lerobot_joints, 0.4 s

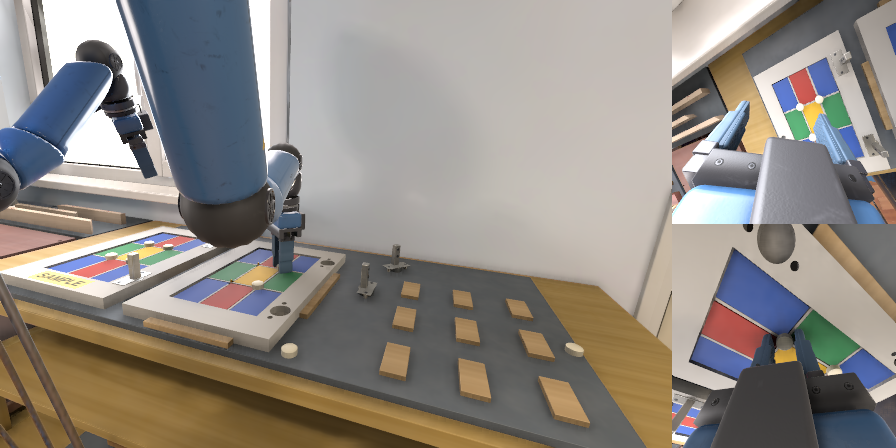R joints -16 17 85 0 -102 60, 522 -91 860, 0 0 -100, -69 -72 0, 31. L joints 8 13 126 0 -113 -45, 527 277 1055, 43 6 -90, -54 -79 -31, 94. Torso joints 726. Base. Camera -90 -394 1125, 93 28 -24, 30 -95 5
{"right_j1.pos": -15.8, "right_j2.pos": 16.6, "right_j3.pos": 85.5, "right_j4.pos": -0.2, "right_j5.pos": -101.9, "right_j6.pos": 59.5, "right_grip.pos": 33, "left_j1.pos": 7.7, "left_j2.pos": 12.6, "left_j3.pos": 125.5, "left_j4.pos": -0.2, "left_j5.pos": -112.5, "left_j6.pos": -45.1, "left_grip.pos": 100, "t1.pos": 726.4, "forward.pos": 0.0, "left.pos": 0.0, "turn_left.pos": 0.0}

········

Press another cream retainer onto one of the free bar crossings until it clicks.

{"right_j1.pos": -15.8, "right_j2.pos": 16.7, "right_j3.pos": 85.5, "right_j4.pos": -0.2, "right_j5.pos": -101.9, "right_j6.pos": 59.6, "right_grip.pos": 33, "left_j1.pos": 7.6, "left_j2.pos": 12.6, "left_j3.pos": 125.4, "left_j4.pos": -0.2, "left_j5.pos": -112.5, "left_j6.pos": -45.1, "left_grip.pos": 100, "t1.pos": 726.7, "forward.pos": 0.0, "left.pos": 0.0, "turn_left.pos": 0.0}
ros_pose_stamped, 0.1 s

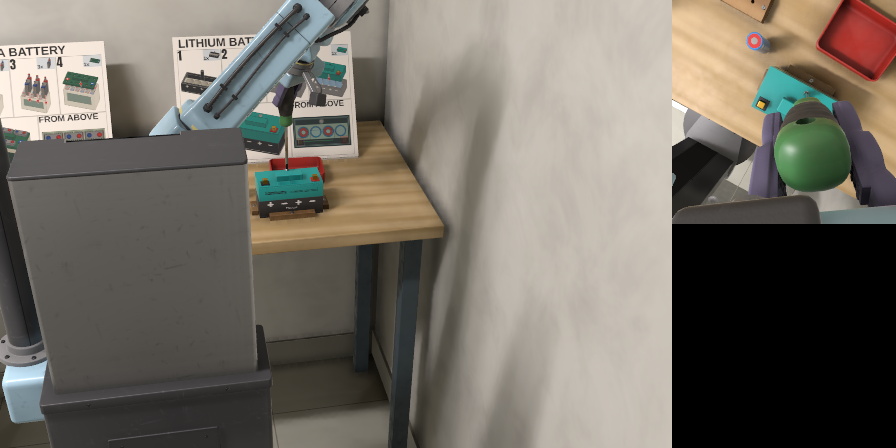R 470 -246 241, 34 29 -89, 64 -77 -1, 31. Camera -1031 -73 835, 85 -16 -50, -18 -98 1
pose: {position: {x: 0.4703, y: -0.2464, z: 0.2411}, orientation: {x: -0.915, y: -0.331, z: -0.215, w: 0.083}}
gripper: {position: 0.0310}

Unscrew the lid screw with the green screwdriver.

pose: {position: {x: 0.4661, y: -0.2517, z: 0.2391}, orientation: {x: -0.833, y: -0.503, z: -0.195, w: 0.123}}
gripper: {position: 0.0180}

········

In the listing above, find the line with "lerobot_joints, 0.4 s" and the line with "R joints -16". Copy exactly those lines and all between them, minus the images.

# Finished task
lerobot_joints, 0.4 s

R joints -16 17 85 0 -102 60, 522 -91 860, 0 0 -100, -69 -72 0, 31. L joints 8 13 126 0 -113 -45, 527 277 1055, 43 6 -90, -54 -79 -31, 94. Torso joints 726. Base. Camera -90 -394 1125, 93 28 -24, 30 -95 5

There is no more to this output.